Trying to get mental help from the NHS is rubbish

I've been depressed for decades. I've come "out" of it to a state where I'm trying to get help, but I've been suicidal recently. Suicidal to a state where I can recognise I am suicidal and prevent myself actually doing anything. My doctor suspects Bi-Polar, but I'm 'still' waiting for referral to the professionals. In the meantime I've become suicidal to the state where I went to A&E, and they more-or-less told me to go away and stop bothering them (paraphrasing), because I actually hadn't attempt to kill myself. So, I'm left to, next time I'm that low, to actually attempt to kill myself. The NHS really doesn't seem to care that I can recognise my problem, try and ask for help, until I actually do something and either die trying or survive and the physical issue. My Sub-concious protection, such as getting out of the way of moving cars, is slowly shutting down, is that good enough? By the time they get round the me, there may just be a gravestone, but there will be the message of "I did ask for help".

7 Replies

  • Hi there

    I know we are not taken seriously. I went to A&E at my worst. Luckily one nurse there was a mental health nurse who told me my antidepressants weren't strong enough and to go tell my doctor that. When I did he said" I will not be told what medication to prescribe by a nurse!" So that was that. A friend told me to go to the nearest mental hospital and tell them you cannot cope anymore with suicidal thoughts and need help. I haven't done that myself, but keep that in my head as a last straw. Hope you can keep a lid on it , keep in touch. X

  • I don't know what NHS or an A&E are with my being from the United States but I do know about feeling suicidal a great deal of the time and that yes it follows me wherever I go like a shadow. I really hope you can hang in there and that you can get the help you need. It is sad that no one really listens or takes you seriously until you actually have tried to commit suicide, I know cause I've been there and done that. Hopefully you will eventually find someone who will take you seriously. I wish you well.

  • NHS = National Health Service (though I have a friend who says this should be the National Illness Service because focus is on treating illness rather than promoting health - which was the original intention when it was set up in late 1940s). A&E is Accident and Emergency - guess it is the equivalent of your ER

  • It's been bubbling over my head over the weekend. Hit another low yesterday. Nearly went again. What's the point? The other phrase he used "Quick Fix" like he's talking to an idiot. I've been depressed for decades. Like I know there's no quick fix, no magic pill that'll fix me. I just want some help to start with. They won't even let me on the first rung of the ladder when I ask for help. "Go to your GP". My GP suspects Bi-Polar, but the specialists have de-prioritised me. So, I hit a new low next time, big deal, another number they don't have to deal with. Multiple members of my family on both sides have mental issues, members have killed themselves over it. But no one really cares. I don't even get the chance to tell the specialists this, just my GP, who isn't even a mental specialist. I was asked by my GP if it would hurt others if I kill myself, trying to guilt me. Very selfish of me to kill myself? After all this time of asking for help, it's very selfish of them to not help me now isn't it? I don't care about my life. My soul will live on into the next life, into the universe anyway.

  • Megumu,

    do you have a friend or family member that could go with you when you go to the doctor?

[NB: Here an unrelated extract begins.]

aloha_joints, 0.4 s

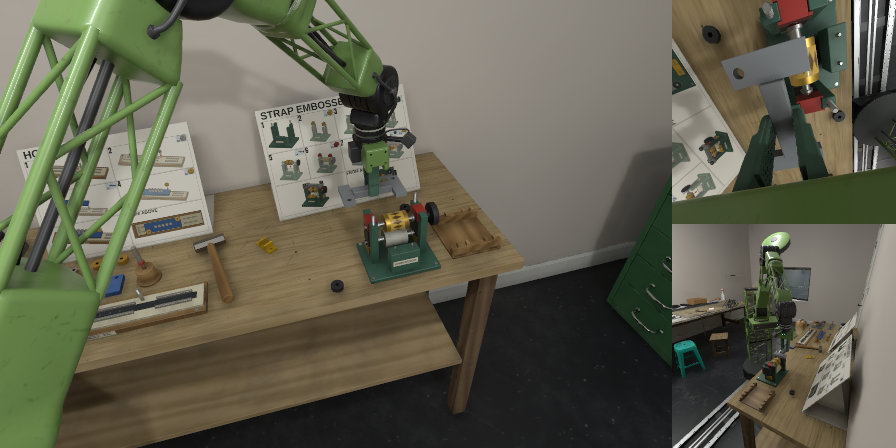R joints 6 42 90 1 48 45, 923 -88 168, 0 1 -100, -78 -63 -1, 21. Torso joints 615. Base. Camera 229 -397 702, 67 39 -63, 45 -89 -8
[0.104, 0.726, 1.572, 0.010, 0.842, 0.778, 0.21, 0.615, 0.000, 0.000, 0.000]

    Sometimes it is easy to react to particular words and phrases without hearing the whole message. That's not saying that some of the language used hasn't been insensitve but if someone else is there helping you to do the listening they may be able to challenge the insensitivy and get beyond it to the real messages ...

    I'm not saying that I have much faith in the NHS in this country when it comes to treating depression - also suffered for decades - I think the will is there more often than not but the ability to really do anything is very constrained - time, money and actually understanding, particularly as it varies so much from person to person.

  • Only family member left is severely depressed. Barely any friends, but they're too busy, I feel like I'm imposing. I don't know if I am. I've been depressed so long I don't know how to relate to people properly. I was depressed at the time when I was supposed to be learning this, but it's too late now. Even it the depression magically goes away, I won't know how to function in the world.

  • Sorry to hear about family member and small number of friends. Even though it feels like you are imposing it may be worth asking - most people do want to help.

    Developing friendships is something that it really never is too late for.

    You could also look for another GP - though I know that sounds really hard and probably doesn't feel like it would change anything.